Working is also important for Georgiou because of its timeliness. The story explores the lives of everyday, working Americans through their own words. In this version director Tiana Kaye Blair interviewed Dallas essential workers, and the interviews will be projected during the show, in effect introducing local workers as virtual cast members.

This fall, Undermain Theatre, where Georgiou is the Associate Artistic Director, will present the newest work by the DGDG, Stronger Than Arms, a new adaptation of the classic Greek play Seven Against Thebes by Danielle Georgiou and DGDG Producer Justin Locklear.

Stronger Than Arms is a true labor of love. “I think the first time I saw [Seven Against Thebes] I was sixteen,” reports Georgiou. “I was in this ancient amphitheater in Cyprus, watching this ancient Greek play. I think it was in that moment too—subconsciously, unconsciously—that I would be doing dance and theater for the rest of my life when I watched that show…The play has never left me.”

For years after that experience, Georgiou carried the CD soundtrack of the production with her, listening to the music on repeat and asking friends and fellow artists to listen as well. Finally, this year, DGDG, in collaboration with Undermain Theatre, will bring an adaptation of the work to the stage.

There is a specific reason that Georgiou chose to present an adaptation of the original play. The third in the Oedipus trilogy, Seven Against Thebes is performed noticeably less often than Oedipus and Antigone. “The very end of the play,” explains Georgiou, “is the first time we hear a woman speak in the show. The words that [she says] at the end are so incredibly relevant and pivotal to the point that if all the soldiers and the brothers and the men and Oedipus had just listened to the women that were giving them advice, none of this would have happened. The war could have been stopped if [they] had just paid attention.”

With this in mind, Georgiou decided to create an adaptation that explored the play from the perspective of the women of Thebes.

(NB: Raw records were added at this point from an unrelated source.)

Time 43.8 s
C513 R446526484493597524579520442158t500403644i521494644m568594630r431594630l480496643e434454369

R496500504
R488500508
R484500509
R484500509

At the end of the play, describes Georgiou, “Antigone wants to take the body of her brother and bury it, to give it a proper burial, and in that speech that she gives, it’s so moving to hear how powerful it is for a woman say, ‘I will take care of this. I will fix all of the pain and the problems—but if only you had listened.” Stronger Than Arms, the DGDG adaptation that will premiere this fall, is an exercise in listening to the women who appear in this ancient Greek trilogy.

Along with Stronger Than Arms, DGDG will return to the Theatre Three stage for the third time for The Bippy Bobby Boo Show: Again Again!, for a performance featuring “dad jokes,” high jinks, and hilarity, all signatures of Georgiou’s work and favored style. The Halloween production, with its cast of dancing ghosts, will reprise DGDG producer Justin Locklear’s role as Bippy Boppy.

In December Georgiou will direct Scrooge in Rouge for Fort Worth’s Stage West. Not only is this the first time she will be directing a show at Stage West, but it is her first time as the sole director of a play that she did not write. “That is a really big deal to me—that I’m not a choreographer on a show but I am the choreographer director!” says Georgiou enthusiastically. “I’m really excited.”

The show is an ideal match for Georgiou’s theatrical sensibilities. “It’s kind of a show that is tailor-made for me” she says. When Stage West leadership told her that the play has a lot of “naughty bits” along with bizarre and ridiculous songs, she thought, “That’s me. I’m here for you.”

With summer and fall months full of new experiences and choreographic work, Georgiou is looking forward to ending the year with this production. “I’m really excited to challenge myself to do a script that is not my own and to see how it goes!”